Из Суздальско-Филаретовой летописи 1236 года.
Издание Российской академии наук. СПб., 1817
   Поначалу Константин ничем не выделялся даже из плеяды своих многочисленных рязанских родичей, а к его особым дарованиям можно было отнести разве что умение поглощать, не пьянея при этом, хмельные меды в очень больших количествах, а также его пристрастие, невзирая на имеющуюся супругу, к женскому полу.
   Впервые его дипломатическое дарование проявило себя в 1216 году, во время важных переговоров с Ингварем Игоревичем, княжившим в Переяславле-Рязанском, и его братьями. Речь шла об организации встречи на нейтральной земле и полюбовном обсуждении на ней большого количества спорных вопросов, главным образом земельного характера, успевших скопиться к тому времени.
   Константин блестяще провел эти переговоры, сумев уговорить дать согласие на нее не только тех, кто не особо противился оной встрече изначально.
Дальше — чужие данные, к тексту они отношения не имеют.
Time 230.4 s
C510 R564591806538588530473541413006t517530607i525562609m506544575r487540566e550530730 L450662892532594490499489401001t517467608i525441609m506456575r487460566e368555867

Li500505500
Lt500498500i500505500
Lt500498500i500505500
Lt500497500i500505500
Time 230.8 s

Его заслуга в том, что он сумел убедить в том же остальных Игоревичей: недоверчивого и подозрительного по своей сути Олега, боголюбивого Юрия, а также старшего из них и самого осторожного – Ингваря.
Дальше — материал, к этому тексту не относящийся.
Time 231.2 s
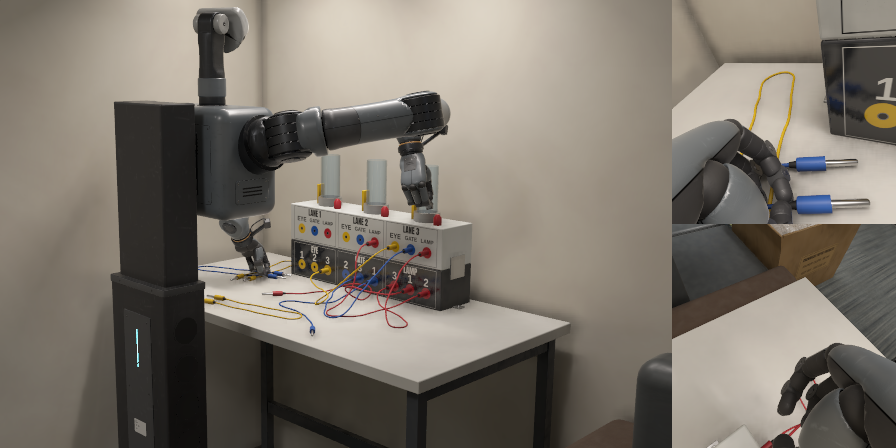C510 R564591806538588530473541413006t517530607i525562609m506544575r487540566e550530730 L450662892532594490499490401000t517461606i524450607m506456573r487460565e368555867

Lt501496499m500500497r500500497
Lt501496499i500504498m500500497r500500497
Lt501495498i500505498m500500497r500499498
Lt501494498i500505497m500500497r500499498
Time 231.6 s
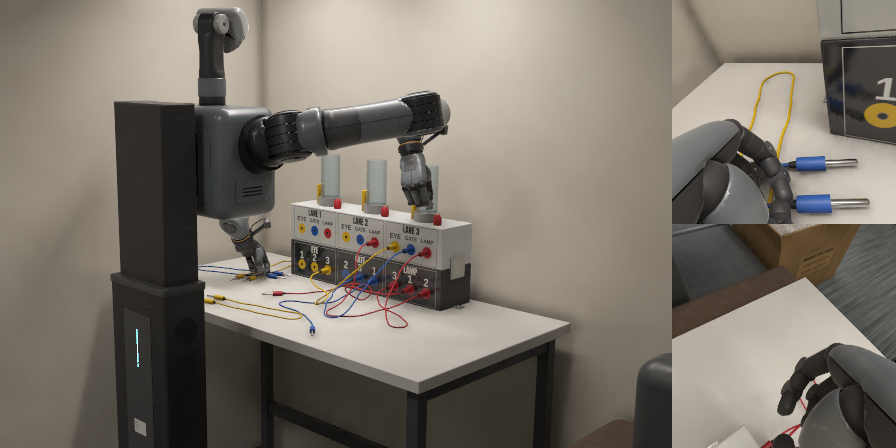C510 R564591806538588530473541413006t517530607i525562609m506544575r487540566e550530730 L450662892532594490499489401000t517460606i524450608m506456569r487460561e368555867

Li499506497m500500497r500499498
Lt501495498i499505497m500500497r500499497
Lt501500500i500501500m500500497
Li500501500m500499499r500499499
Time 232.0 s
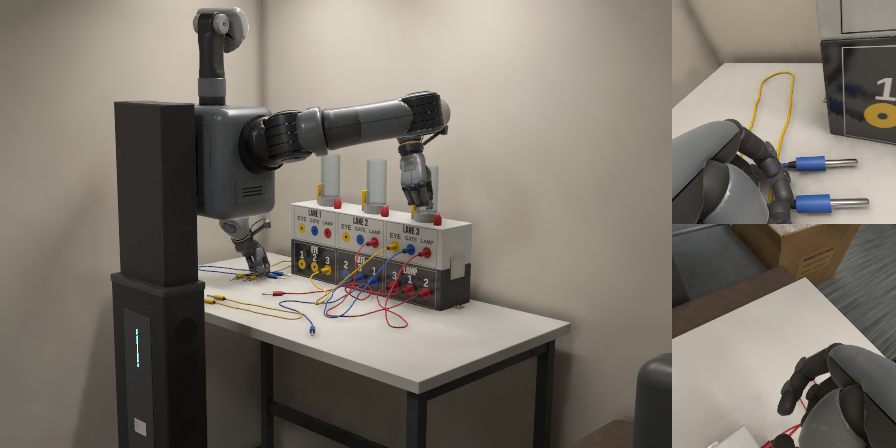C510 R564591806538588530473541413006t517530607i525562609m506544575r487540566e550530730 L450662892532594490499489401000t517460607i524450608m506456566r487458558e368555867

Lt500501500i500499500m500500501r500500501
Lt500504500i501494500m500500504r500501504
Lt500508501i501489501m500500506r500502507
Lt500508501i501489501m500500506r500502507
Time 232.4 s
   В некоторых летописях утверждается, что беспутный князь Константин, следуя в Переяславль-Рязанский, по пути заехал в избушку, где обосновались дьяволопоклонники, и там окончательно продал душу их покровителю, за что сатана одарил его даром убеждать и сладко говорить. Однако пристрастность авторов не вызывает сомнений, судя по принадлежности монастырей и их местонахождения в различных русских Княжествах, далеко не всегда лояльно или хотя бы объективно относившихся к Рязанскому княжеству.
   К тому же в наш просвещенный век верить в подобные суеверия попросту нелепо. По всей видимости, это были просто собственные домыслы монаха, который в своих беспочвенных фантазиях додумался лишь до такого убогого сюжета.
   Хотя не вызывает сомнений другое обстоятельство, которому действительно трудно найти объяснение: в Переяславль-Рязанский Константин Владимирович прибыл и впрямь совершенно другим человеком. Замечу, что уже самые первые впечатления от этого другого человека у нас сложились благоприятнейшие: малопьющий, рассудительный, умеющий красно говорить и неплохо знающий не только библейские тексты, но и историю других стран.
   Кстати, именно тогда впервые прозвучало слово «татары», хотя их предводитель Чингисхан, как известно, к тому времени едва-едва объединил все кочевые племена в своей власти и сделал только самые первые шаги к покорению империи Юань, расположенной на территории Северного Китая.
   Впрочем, это говорит лишь о том, что русская внешняя разведка была налажена на весьма высоком уровне, включая беседы и детальные, подробные расспросы проезжающих мимо Рязани купцов, особенно восточных. Все это несомненно следует отнести к заслугам прежде всего не самого Константина, а его старшего брата Глеба.
Албул О. А. Наиболее полная история российской государственности.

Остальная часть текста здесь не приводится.